2. Use Windows alongside the Windows Subsystem for Linux (WSL).

Windows 10 Pro and later allow you to run an entire Linux operating system (including a real Linux kernel) alongside Windows for developing and testing Linux apps. Several Linux distributions for WSL are available in the Microsoft Store, and the integration between Linux and Windows is seamless (even graphical Linux apps run with full graphics hardware acceleration). Developers can run either Windows or Linux developer tools to create Linux apps, and then test them directly on Windows using WSL. System Administrators can also use WSL to centrally manage their Linux servers within the organization or in the cloud, as well as perform ethical hacking and vulnerability assessments for the networks and systems they manage. Unfortunately, BSD UNIX flavours aren’t currently supported by WSL. To learn how to install and configure WSL, visit https://docs.microsoft.com/en-us/windows/wsl/install-win10.

3. Install Linux or BSD UNIX within a virtual machine.

Virtual machines allow you to run multiple operating systems simultaneously on a computer via hypervisor software that manages access to the underlying hardware resources. There are several hypervisors available, including Hyper-V, VMWare, Oracle Virtualbox, Parallels, and UTM. Many servers in the cloud are actually virtual machines running Linux or BSD UNIX on an underlying hypervisor within a datacenter. Software developers that wish to use Windows or macOS developer tools to create Linux or BSD UNIX apps often run the operating system in a virtual machine on their Windows or macOS workstation to test their apps. Similarly, Systems Administrators that wish to configure and test a new Linux or BSD UNIX technology before deploying it almost always do it within a Linux or BSD UNIX virtual machine running on their Windows or macOS workstation.
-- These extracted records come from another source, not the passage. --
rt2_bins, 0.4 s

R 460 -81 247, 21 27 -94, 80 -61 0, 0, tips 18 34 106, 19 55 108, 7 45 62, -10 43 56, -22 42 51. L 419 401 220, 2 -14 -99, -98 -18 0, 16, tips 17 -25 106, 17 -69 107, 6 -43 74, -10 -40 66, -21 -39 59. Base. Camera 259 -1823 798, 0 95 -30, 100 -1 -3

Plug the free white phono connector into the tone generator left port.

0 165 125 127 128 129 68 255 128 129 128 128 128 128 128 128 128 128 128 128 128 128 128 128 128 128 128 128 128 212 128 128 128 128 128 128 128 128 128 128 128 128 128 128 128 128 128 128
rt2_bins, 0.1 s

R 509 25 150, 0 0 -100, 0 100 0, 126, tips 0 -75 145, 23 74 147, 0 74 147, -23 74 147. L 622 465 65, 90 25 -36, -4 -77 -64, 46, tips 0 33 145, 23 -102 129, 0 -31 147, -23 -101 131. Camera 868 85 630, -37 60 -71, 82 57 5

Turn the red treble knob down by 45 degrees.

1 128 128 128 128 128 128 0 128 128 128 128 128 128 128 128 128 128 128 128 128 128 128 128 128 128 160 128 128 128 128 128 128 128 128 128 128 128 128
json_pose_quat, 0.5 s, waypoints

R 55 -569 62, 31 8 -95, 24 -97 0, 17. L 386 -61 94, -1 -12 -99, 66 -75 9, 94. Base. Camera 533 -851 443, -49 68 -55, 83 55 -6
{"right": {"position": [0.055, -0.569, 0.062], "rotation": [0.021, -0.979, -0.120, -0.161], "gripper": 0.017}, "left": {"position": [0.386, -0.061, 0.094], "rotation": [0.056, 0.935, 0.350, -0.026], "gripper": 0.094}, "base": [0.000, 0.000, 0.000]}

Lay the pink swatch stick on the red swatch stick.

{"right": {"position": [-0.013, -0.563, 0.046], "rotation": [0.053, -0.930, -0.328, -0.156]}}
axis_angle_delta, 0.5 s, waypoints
4. Run Linux or BSD UNIX as a container.

Containers are similar to virtual machines, but do not contain a full operating system, and lack an operating system kernel. As a result, containers must use the kernel of an underlying operating system. Linux containers only have enough filesystem, software libraries and supporting programs to run a particular Web app, which makes them very small and ideal for running in the cloud (cloud servers can run thousands of small containers). To run Linux or BSD UNIX in a container, you must install a container system such as Docker. Developers that create Linux cloud apps often install Docker Desktop on Windows or macOS to run Linux containers. On macOS, Docker Desktop uses a Linux virtual machine (with a Linux kernel) to run Linux containers. On Windows, Docker Desktop leverages the Linux kernel in WSL to run Linux containers. To learn how to install and configure Docker Desktop, visit https://www.docker.com/products/docker-desktop. System Administrators are responsible for deploying and managing containers that are created by developers within their organization or in the cloud. Moreover, many third-party software packages that System Administrators must deploy (e.g. ticketing systems, network & security monitoring) are often provided within a container today.